Can you give context to your comment please? I'm not sure why this is still open. The performance difference is explained and unavoidable, unfortunately.

roji commented 1 month ago

@Wraith2 are you saying that the almost 4 second difference is just a result of registering/unregistering the event handler?

vonzshik commented 1 month ago

@roji that's the result of registering/unregistering the event handler 50 million times distributed over 5 concurrent threads.
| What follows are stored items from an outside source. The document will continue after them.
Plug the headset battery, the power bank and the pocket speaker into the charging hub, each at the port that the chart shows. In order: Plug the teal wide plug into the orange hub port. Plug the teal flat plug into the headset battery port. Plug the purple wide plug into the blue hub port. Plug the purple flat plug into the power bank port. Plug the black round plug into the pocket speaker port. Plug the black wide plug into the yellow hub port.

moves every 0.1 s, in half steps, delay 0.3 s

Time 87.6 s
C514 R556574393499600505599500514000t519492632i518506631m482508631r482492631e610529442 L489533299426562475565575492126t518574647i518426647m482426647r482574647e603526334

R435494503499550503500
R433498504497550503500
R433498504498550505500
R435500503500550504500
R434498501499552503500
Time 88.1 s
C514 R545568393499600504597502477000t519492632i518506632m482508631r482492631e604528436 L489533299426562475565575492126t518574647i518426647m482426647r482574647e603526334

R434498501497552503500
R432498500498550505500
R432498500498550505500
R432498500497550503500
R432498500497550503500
For example, locally with this repro I see the difference between 1400 ms (if CancellationToken is passed) and 11ms (if it's not).

using System.Diagnostics;

while (true)
{
    using var cts = new CancellationTokenSource();
    var sw = Stopwatch.StartNew();

    var tasks = new List<Task>();

    for (var i = 0; i < 5; i++)
    {
        tasks.Add(Task.Run(() => Callback(cts.Token)));
    }
    await Task.WhenAll(tasks);

    Console.WriteLine($"Elapsed: {sw.ElapsedMilliseconds}ms");
}

void Callback(CancellationToken cancellationToken)
{
    for (var i = 0; i < 10_000_000; i++)
    {
        using var _ = cancellationToken.Register(() =>
        {

        });
    }
}
roji commented 1 month ago

I see, thanks @vonzshik!

Wraith2 commented 1 month ago

@Wraith2 are you saying that the almost 4 second difference is just a result of registering/unregistering the event handler?

Yup, I profiled it. Slightly surprising but it's all down to the registration of the callback and administering it.